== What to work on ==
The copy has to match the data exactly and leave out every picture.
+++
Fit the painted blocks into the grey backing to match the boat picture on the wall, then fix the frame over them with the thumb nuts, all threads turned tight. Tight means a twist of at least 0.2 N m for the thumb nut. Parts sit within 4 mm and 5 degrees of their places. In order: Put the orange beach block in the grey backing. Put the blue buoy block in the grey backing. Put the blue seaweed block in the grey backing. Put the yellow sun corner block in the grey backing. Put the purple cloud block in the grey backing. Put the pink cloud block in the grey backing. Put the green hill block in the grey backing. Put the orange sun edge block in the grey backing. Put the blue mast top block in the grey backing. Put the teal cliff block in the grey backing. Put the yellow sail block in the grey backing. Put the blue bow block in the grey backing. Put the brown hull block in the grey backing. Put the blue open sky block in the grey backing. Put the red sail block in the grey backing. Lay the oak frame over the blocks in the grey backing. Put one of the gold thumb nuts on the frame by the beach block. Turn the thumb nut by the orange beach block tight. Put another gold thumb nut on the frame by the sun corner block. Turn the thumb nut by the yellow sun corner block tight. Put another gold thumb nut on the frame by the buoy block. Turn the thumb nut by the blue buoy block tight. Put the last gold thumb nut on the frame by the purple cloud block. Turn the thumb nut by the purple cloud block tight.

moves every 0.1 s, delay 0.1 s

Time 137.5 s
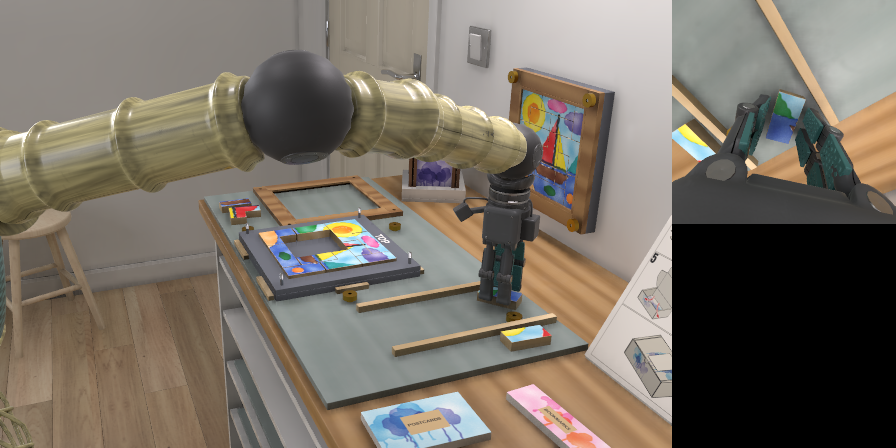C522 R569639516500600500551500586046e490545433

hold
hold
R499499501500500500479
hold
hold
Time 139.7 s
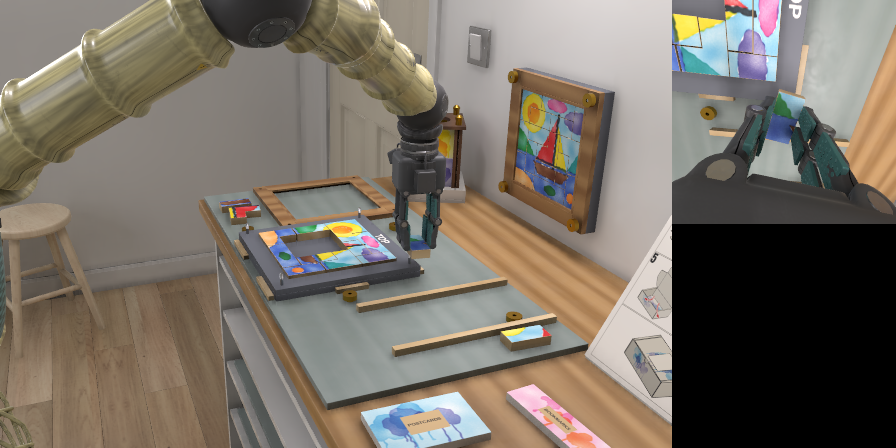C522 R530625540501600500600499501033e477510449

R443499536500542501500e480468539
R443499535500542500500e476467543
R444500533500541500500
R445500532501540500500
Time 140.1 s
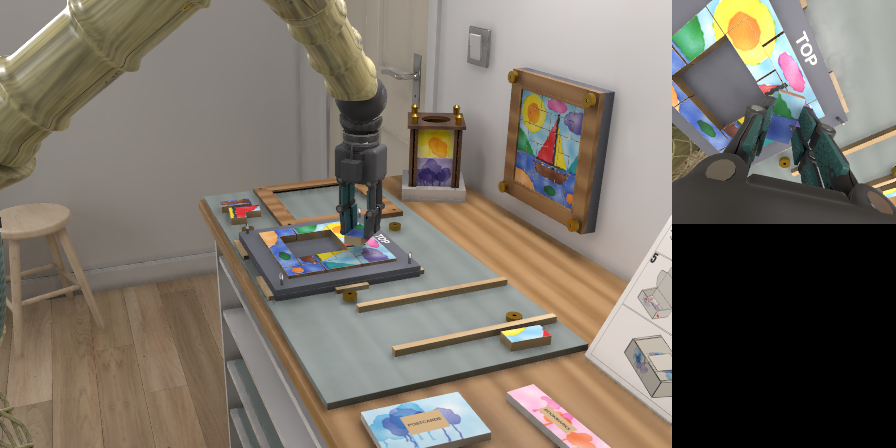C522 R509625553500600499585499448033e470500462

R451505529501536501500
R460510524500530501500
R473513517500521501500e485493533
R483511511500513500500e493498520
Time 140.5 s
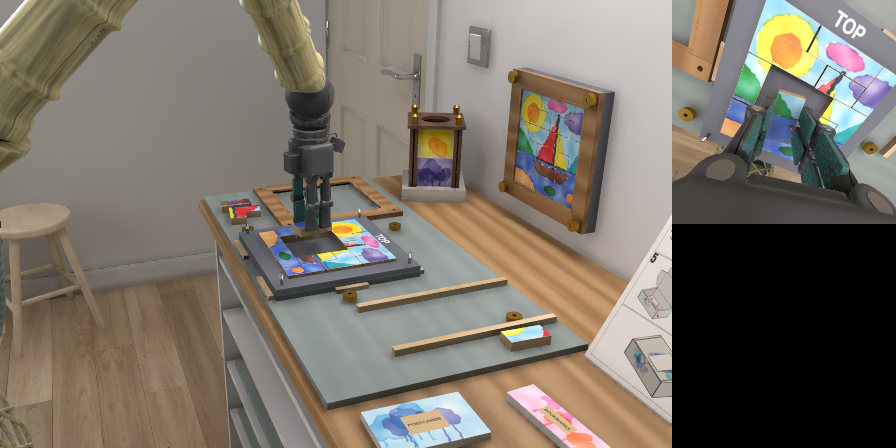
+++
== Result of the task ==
Fit the painted blocks into the grey backing to match the boat picture on the wall, then fix the frame over them with the thumb nuts, all threads turned tight. Tight means a twist of at least 0.2 N m for the thumb nut. Parts sit within 4 mm and 5 degrees of their places. In order: Put the orange beach block in the grey backing. Put the blue buoy block in the grey backing. Put the blue seaweed block in the grey backing. Put the yellow sun corner block in the grey backing. Put the purple cloud block in the grey backing. Put the pink cloud block in the grey backing. Put the green hill block in the grey backing. Put the orange sun edge block in the grey backing. Put the blue mast top block in the grey backing. Put the teal cliff block in the grey backing. Put the yellow sail block in the grey backing. Put the blue bow block in the grey backing. Put the brown hull block in the grey backing. Put the blue open sky block in the grey backing. Put the red sail block in the grey backing. Lay the oak frame over the blocks in the grey backing. Put one of the gold thumb nuts on the frame by the beach block. Turn the thumb nut by the orange beach block tight. Put another gold thumb nut on the frame by the sun corner block. Turn the thumb nut by the yellow sun corner block tight. Put another gold thumb nut on the frame by the buoy block. Turn the thumb nut by the blue buoy block tight. Put the last gold thumb nut on the frame by the purple cloud block. Turn the thumb nut by the purple cloud block tight.

moves every 0.1 s, delay 0.1 s

Time 137.5 s
C522 R569639516500600500551500586046e490545433

hold
hold
R499499501500500500479
hold
hold
Time 139.7 s
C522 R530625540501600500600499501033e477510449

R443499536500542501500e480468539
R443499535500542500500e476467543
R444500533500541500500
R445500532501540500500
Time 140.1 s
C522 R509625553500600499585499448033e470500462

R451505529501536501500
R460510524500530501500
R473513517500521501500e485493533
R483511511500513500500e493498520
Time 140.5 s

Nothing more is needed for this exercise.